It would be difficult to cook up a literary exposé that is less earth-shattering than Bill Steigerwald’s accusation in the April issue of Reason that Travels With Charley, John Steinbeck’s 1962 account of a motoring trip around America, was “not only heavily fictionalized; it was something of a fraud.” Steigerwald accuses Steinbeck of distorting his itinerary, inventing encounters, and lying about “roughing it,” sleeping arrangements, traveling alone with his poodle Charley, the places he stopped to visit. The book is stuffed with “creative fictions,” Steigerwald concludes. “Maybe Travels With Charley should be shelved with Steinbeck’s novels instead of in the nonfiction section.”

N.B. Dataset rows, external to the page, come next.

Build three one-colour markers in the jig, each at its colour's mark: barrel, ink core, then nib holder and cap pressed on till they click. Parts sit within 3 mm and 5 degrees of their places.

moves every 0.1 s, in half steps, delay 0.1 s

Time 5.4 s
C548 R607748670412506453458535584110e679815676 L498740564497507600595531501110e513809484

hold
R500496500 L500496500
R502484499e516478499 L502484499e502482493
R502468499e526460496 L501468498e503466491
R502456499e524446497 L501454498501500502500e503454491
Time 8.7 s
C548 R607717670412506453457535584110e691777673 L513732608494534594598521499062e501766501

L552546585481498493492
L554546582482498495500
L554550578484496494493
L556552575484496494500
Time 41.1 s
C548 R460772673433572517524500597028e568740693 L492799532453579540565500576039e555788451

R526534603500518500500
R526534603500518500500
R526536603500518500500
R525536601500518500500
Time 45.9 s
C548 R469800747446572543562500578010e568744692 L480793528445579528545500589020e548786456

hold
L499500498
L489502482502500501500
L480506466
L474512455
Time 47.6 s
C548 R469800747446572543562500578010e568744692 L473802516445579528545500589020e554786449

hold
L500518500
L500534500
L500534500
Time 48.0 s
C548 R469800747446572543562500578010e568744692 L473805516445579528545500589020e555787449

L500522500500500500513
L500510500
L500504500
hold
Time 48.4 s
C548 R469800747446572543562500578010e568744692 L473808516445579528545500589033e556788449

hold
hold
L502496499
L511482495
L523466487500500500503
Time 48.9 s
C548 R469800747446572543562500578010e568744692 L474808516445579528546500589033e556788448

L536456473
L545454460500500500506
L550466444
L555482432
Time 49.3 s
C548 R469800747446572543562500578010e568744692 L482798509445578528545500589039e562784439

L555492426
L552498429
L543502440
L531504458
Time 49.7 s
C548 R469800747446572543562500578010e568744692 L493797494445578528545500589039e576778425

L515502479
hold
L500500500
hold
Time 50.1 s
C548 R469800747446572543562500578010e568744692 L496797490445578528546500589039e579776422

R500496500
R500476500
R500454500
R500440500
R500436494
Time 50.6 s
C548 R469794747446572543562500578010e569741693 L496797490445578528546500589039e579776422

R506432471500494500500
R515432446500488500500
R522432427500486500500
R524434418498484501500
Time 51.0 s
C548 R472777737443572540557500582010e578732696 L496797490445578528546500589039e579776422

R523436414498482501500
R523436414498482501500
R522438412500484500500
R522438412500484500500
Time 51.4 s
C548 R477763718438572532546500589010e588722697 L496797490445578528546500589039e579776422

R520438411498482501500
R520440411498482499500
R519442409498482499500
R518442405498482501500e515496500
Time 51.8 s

Where the book is shelved does not change what the book is, though. Not that Steigerwald is alone in kicking around a confused idea of fiction. The authorities contacted by the New York Times to comment on the story do little better. “Any writer has the right to shape materials, and undoubtedly Steinbeck left things out,” says Susan Shillinglaw, a Steinbeck scholar at San Jose State University. “That doesn’t make the book a lie.” Travels With Charley is not not true, then—is that what you’re saying? It can’t be fiction. It’s not not true.
“Steinbeck was a fiction writer,” his biographer Jay Parini allows, “and here he’s shaping events, massaging them. . . . But I still feel there’s an authenticity there.” Authenticity—isn’t that what something is supposed to have when it’s not exactly true, but you want to protect it from being called false? The throwback jerseys that the pros wear to honor their sport’s past are described as “authentic,” which is another way of saying they might make the players look as if they belong to yesteryear, if you squint really hard and use your imagination.
Bill Barich is the only one quoted in the Times with anything intelligent to say about the whole mess. Although his opinions about America were “darker” than he admitted in the book, and though his writing was “colored by the fact that he was so ill,” Steinbeck remained perceptive in Travels With Charley, Barich says. “I still take seriously a lot of what he said about the country,” he adds. “His perceptions were right on the money about the death of localism, the growing homogeneity of America, the trashing of the environment. He was prescient about all that.”
Barich’s comment suggests that Travels With Charley is a specific kind of book in which the emphasis is upon the pronouncements that the author delivers, not the events that he narrates. At issue in such a book is whether the author’s views, observations, and insights are counterfeit or genuine, not whether the events actually happened. This is a kind of book with a long and distinguished pedigree. The genre includes many travel narratives, starting perhaps with Sterne’s Sentimental Journey and gathering in Twain’s Roughing It (an obvious precursor to Steinbeck’s book) before reaching perfection in Rebecca West’s Black Lamb and Grey Falcon and V. S. Naipaul’s trilogy on India. But the genre also includes hard-to-classify books like Crèvecoeur’s Letters from an American Farmer, Thoreau’s Walden, Finley Peter Dunne’s “Mr. Dooley” collections, Albert Jay Nock’s Memoirs of a Superfluous Man, and A. J. Liebling’s Honest Rainmaker. It is a genre at which Americans have particularly excelled.
Nock’s description of his Memoirs traces the distinctive lines of the genre: “a purely literary and philosophical autobiography with only enough collateral odds and ends thrown in to hold the narrative together.” Or perhaps even better: plenty of philosophy (views, observations, and insights) with only enough narrative to hold the book together. The narrative is a fiction, a contrivance, a ruse to give the book a coherence that, given its disjointed contents, it would otherwise lack. That is its only fictional quality. It asks to be judged, as Barich judges Travels With Charley, on the value of its wisdom.
Yet Barich also tells the Times he is “fairly certain that Steinbeck made up most of the book.” Did he make up the “perceptions” that Barich finds to be “right on the money”? Is that even possible?
The concept of fiction has been betrayed by its choice of partners. On one hand it is identified with fraud and lies; on the other, it is counterpoised with nonfiction (a concept that, if possible, is even more stupefying). But a book can contain “creative fictions” without being fiction, and can be fiction without being a lie. American literary thought would benefit from abandoning classification by either/or, and beginning to examine the different and distinctive ways that fiction operates in different and distinctive kinds of book—even books as silly and forgettable as Travels With Charley.